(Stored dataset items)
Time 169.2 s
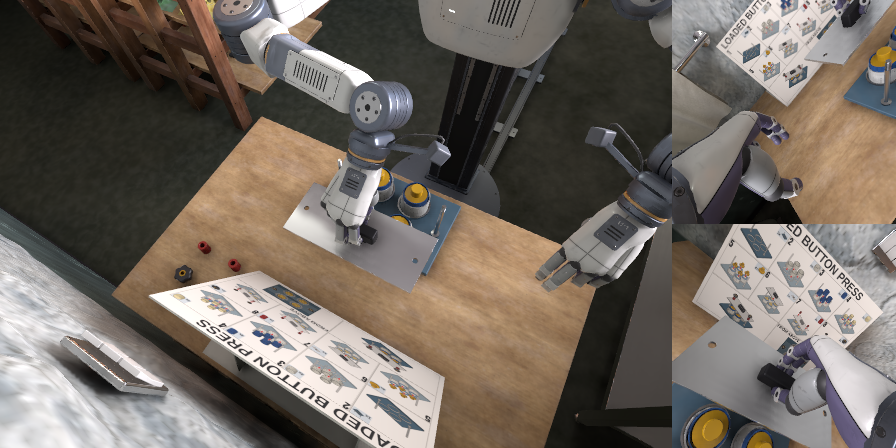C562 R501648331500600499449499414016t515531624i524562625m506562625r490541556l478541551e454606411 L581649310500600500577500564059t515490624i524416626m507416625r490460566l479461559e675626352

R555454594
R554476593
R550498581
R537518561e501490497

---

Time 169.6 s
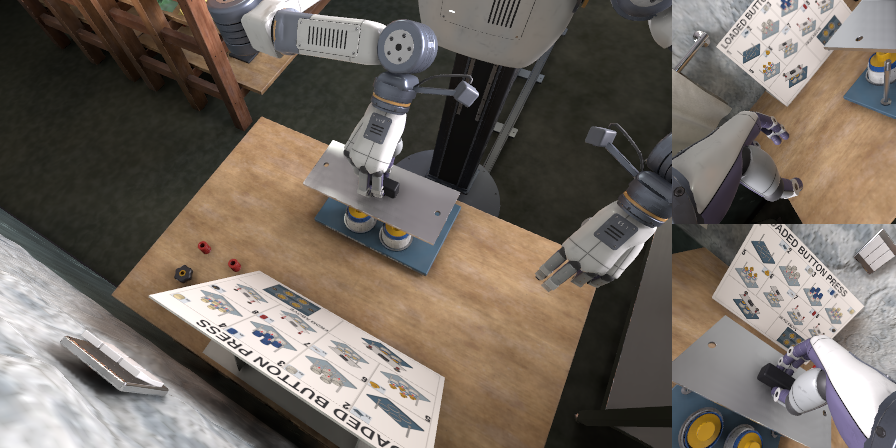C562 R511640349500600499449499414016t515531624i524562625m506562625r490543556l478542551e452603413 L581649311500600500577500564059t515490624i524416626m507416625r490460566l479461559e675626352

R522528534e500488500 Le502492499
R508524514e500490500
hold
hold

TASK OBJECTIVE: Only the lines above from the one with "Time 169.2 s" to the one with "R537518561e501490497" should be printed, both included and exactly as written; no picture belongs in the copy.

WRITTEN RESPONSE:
Time 169.2 s
C562 R501648331500600499449499414016t515531624i524562625m506562625r490541556l478541551e454606411 L581649310500600500577500564059t515490624i524416626m507416625r490460566l479461559e675626352

R555454594
R554476593
R550498581
R537518561e501490497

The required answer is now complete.